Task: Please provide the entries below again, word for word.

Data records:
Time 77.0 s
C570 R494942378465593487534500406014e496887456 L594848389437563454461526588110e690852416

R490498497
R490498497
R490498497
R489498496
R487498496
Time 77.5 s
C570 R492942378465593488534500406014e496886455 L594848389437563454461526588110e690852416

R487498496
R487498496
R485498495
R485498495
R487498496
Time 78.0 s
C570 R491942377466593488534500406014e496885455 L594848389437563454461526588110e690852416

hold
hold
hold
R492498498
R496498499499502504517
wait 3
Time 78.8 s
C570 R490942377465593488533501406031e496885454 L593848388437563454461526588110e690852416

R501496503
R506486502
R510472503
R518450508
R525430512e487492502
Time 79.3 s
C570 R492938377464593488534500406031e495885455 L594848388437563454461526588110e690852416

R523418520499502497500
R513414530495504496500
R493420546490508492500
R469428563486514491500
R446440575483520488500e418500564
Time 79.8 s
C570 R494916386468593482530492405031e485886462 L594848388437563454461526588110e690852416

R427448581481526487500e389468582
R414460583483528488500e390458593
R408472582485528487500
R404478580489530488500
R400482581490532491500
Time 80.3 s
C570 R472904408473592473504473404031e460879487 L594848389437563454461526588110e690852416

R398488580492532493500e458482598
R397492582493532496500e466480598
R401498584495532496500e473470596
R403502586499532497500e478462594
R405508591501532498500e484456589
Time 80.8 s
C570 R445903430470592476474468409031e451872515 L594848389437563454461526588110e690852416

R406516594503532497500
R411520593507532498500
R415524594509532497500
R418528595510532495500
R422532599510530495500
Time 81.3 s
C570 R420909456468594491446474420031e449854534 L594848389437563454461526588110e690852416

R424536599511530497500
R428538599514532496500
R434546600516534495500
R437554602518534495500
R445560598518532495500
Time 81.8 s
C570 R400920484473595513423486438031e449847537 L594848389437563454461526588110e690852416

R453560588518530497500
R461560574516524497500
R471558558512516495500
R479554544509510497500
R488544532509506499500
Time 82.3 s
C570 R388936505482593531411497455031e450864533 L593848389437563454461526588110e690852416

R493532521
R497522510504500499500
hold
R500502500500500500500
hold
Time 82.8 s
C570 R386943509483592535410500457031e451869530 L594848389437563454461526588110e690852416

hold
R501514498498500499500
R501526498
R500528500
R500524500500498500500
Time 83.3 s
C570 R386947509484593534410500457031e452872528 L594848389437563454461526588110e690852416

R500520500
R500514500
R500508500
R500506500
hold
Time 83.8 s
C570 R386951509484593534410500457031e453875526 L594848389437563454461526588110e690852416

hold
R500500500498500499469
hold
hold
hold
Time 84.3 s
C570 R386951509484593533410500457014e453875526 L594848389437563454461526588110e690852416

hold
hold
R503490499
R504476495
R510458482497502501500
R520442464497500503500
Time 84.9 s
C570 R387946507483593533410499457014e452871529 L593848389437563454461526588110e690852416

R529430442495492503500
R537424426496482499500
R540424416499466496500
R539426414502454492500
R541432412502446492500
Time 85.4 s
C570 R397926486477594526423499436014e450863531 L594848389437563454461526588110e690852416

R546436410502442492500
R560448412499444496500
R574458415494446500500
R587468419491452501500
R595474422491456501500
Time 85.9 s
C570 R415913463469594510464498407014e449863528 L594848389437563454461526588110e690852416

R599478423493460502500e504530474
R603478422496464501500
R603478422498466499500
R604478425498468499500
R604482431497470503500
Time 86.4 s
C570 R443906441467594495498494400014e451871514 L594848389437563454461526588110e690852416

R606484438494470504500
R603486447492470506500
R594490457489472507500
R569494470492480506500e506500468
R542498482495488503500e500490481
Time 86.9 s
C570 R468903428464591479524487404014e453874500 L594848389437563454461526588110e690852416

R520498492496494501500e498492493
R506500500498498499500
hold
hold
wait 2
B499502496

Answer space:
Time 77.0 s
C570 R494942378465593487534500406014e496887456 L594848389437563454461526588110e690852416

R490498497
R490498497
R490498497
R489498496
R487498496
Time 77.5 s
C570 R492942378465593488534500406014e496886455 L594848389437563454461526588110e690852416

R487498496
R487498496
R485498495
R485498495
R487498496
Time 78.0 s
C570 R491942377466593488534500406014e496885455 L594848389437563454461526588110e690852416

hold
hold
hold
R492498498
R496498499499502504517
wait 3
Time 78.8 s
C570 R490942377465593488533501406031e496885454 L593848388437563454461526588110e690852416

R501496503
R506486502
R510472503
R518450508
R525430512e487492502
Time 79.3 s
C570 R492938377464593488534500406031e495885455 L594848388437563454461526588110e690852416

R523418520499502497500
R513414530495504496500
R493420546490508492500
R469428563486514491500
R446440575483520488500e418500564
Time 79.8 s
C570 R494916386468593482530492405031e485886462 L594848388437563454461526588110e690852416

R427448581481526487500e389468582
R414460583483528488500e390458593
R408472582485528487500
R404478580489530488500
R400482581490532491500
Time 80.3 s
C570 R472904408473592473504473404031e460879487 L594848389437563454461526588110e690852416

R398488580492532493500e458482598
R397492582493532496500e466480598
R401498584495532496500e473470596
R403502586499532497500e478462594
R405508591501532498500e484456589
Time 80.8 s
C570 R445903430470592476474468409031e451872515 L594848389437563454461526588110e690852416

R406516594503532497500
R411520593507532498500
R415524594509532497500
R418528595510532495500
R422532599510530495500
Time 81.3 s
C570 R420909456468594491446474420031e449854534 L594848389437563454461526588110e690852416

R424536599511530497500
R428538599514532496500
R434546600516534495500
R437554602518534495500
R445560598518532495500
Time 81.8 s
C570 R400920484473595513423486438031e449847537 L594848389437563454461526588110e690852416

R453560588518530497500
R461560574516524497500
R471558558512516495500
R479554544509510497500
R488544532509506499500
Time 82.3 s
C570 R388936505482593531411497455031e450864533 L593848389437563454461526588110e690852416

R493532521
R497522510504500499500
hold
R500502500500500500500
hold
Time 82.8 s
C570 R386943509483592535410500457031e451869530 L594848389437563454461526588110e690852416

hold
R501514498498500499500
R501526498
R500528500
R500524500500498500500
Time 83.3 s
C570 R386947509484593534410500457031e452872528 L594848389437563454461526588110e690852416

R500520500
R500514500
R500508500
R500506500
hold
Time 83.8 s
C570 R386951509484593534410500457031e453875526 L594848389437563454461526588110e690852416

hold
R500500500498500499469
hold
hold
hold
Time 84.3 s
C570 R386951509484593533410500457014e453875526 L594848389437563454461526588110e690852416

hold
hold
R503490499
R504476495
R510458482497502501500
R520442464497500503500
Time 84.9 s
C570 R387946507483593533410499457014e452871529 L593848389437563454461526588110e690852416

R529430442495492503500
R537424426496482499500
R540424416499466496500
R539426414502454492500
R541432412502446492500
Time 85.4 s
C570 R397926486477594526423499436014e450863531 L594848389437563454461526588110e690852416

R546436410502442492500
R560448412499444496500
R574458415494446500500
R587468419491452501500
R595474422491456501500
Time 85.9 s
C570 R415913463469594510464498407014e449863528 L594848389437563454461526588110e690852416

R599478423493460502500e504530474
R603478422496464501500
R603478422498466499500
R604478425498468499500
R604482431497470503500
Time 86.4 s
C570 R443906441467594495498494400014e451871514 L594848389437563454461526588110e690852416

R606484438494470504500
R603486447492470506500
R594490457489472507500
R569494470492480506500e506500468
R542498482495488503500e500490481
Time 86.9 s
C570 R468903428464591479524487404014e453874500 L594848389437563454461526588110e690852416

R520498492496494501500e498492493
R506500500498498499500
hold
hold
wait 2
B499502496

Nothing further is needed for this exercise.